I add a 3rd querypipeline just use the llm:

qp_llm = QueryPipeline(
    modules={
        "llm": llm2,
    },
    verbose=True,
)

Then I add the router as:

# define selector
selector = LLMSingleSelector.from_defaults()
choices = [
    "This tool answers questions related to wiki tables data",
    "This tool contains the knowledge about Paul Graham",
    "This tool only uses LLM itself to answer the questions non-related to Paul Graham and wiki tables data. "
]
router_c = RouterComponent(
    selector=selector,
    choices=choices,
    components=[p, qp_llm], #qp
    verbose=True,
)
# top-level pipeline
qp_t = QueryPipeline(chain=[router_c], verbose=True)

It returns the error:

[/usr/local/lib/python3.10/dist-packages/llama_index/core/query_pipeline/components/router.py](https://localhost:8080/#) in __init__(self, selector, choices, components, verbose)
    109             # validate component has one input key
    110             if len(new_component.free_req_input_keys) != 1:
--> 111                 raise ValueError("Expected one required input key")
    112             query_keys.append(next(iter(new_component.free_req_input_keys)))
    113             new_components.append(new_component)

ValueError: Expected one required input key

Any solution for this issue? I meet it as well. How to define a free_req_input_key for QueryPipeline modules?

lazyFrogLOL commented 2 days ago

@JonOnEarth I solved the issue by replacing InputComponent() with a specific PromptTemplate object.

prompt_str = "{query}"
prompt_tmpl = PromptTemplate(prompt_str)
p = QueryPipeline(verbose=True)
p.add_modules(
    {
        "input": prompt_tmpl,
        "retriever": retriever,
        "summarizer": summarizer,
    }
)
p.add_link("input", "retriever")
p.add_link("input", "summarizer", dest_key="query_str")
p.add_link("retriever", "summarizer", dest_key="nodes")

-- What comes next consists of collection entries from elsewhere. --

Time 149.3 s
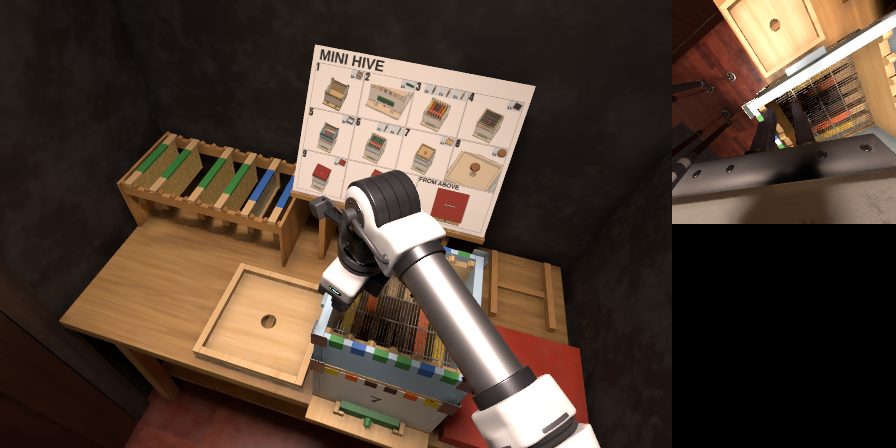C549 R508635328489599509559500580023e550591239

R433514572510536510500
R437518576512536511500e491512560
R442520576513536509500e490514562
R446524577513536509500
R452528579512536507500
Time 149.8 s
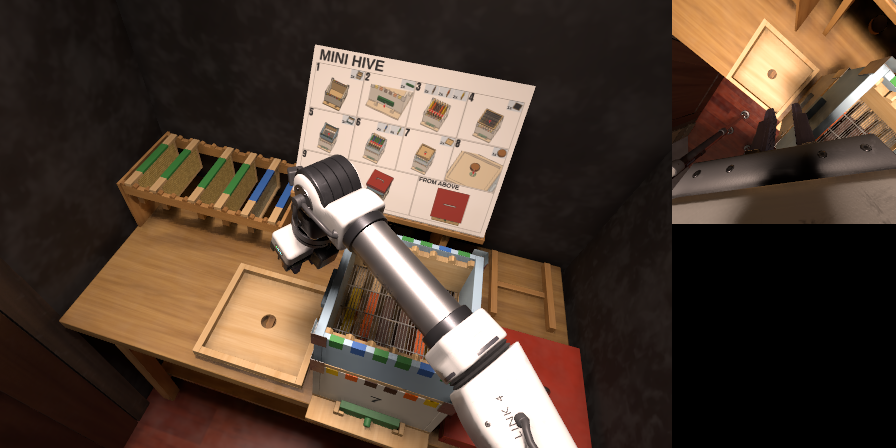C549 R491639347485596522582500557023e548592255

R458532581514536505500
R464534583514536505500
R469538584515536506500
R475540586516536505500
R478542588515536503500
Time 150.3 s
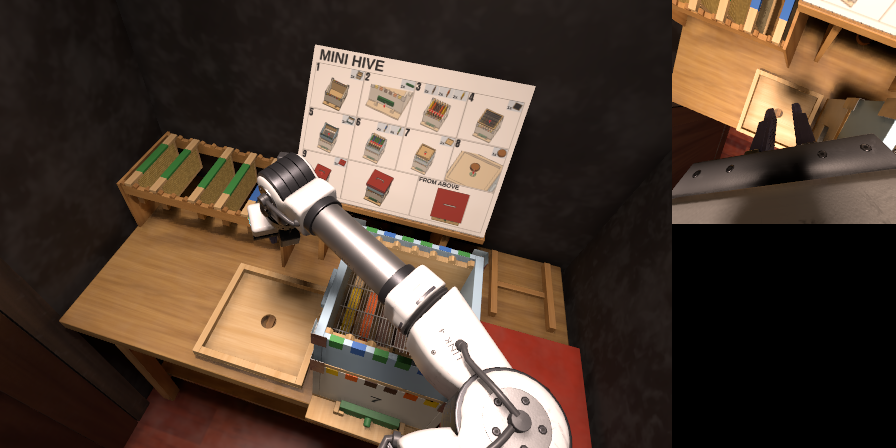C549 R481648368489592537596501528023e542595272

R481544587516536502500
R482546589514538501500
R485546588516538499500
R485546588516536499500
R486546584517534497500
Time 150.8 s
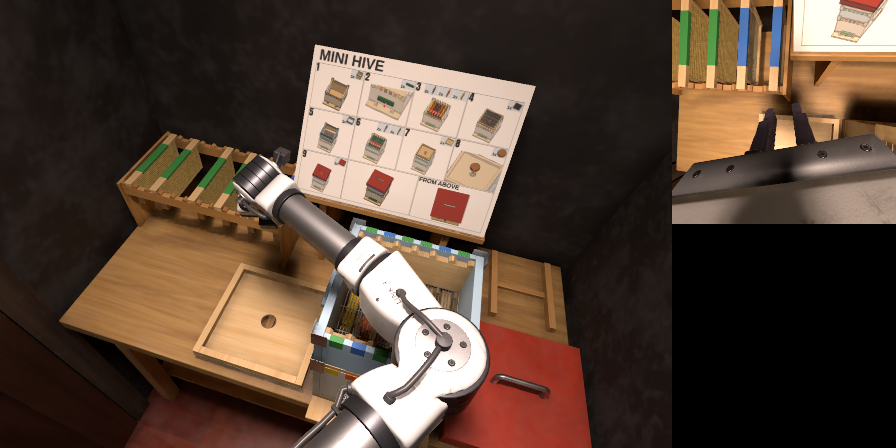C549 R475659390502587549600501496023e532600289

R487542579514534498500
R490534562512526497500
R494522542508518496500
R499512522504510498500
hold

You can try using this code.

JonOnEarth commented 2 days ago

@JonOnEarth I solved the issue by replacing InputComponent() with a specific PromptTemplate object.

prompt_str = "{query}"
prompt_tmpl = PromptTemplate(prompt_str)
p = QueryPipeline(verbose=True)
p.add_modules(
    {
        "input": prompt_tmpl,
        "retriever": retriever,
        "summarizer": summarizer,
    }
)
p.add_link("input", "retriever")
p.add_link("input", "summarizer", dest_key="query_str")
p.add_link("retriever", "summarizer", dest_key="nodes")

You can try using this code.

@lazyFrogLOL Thanks for the solution.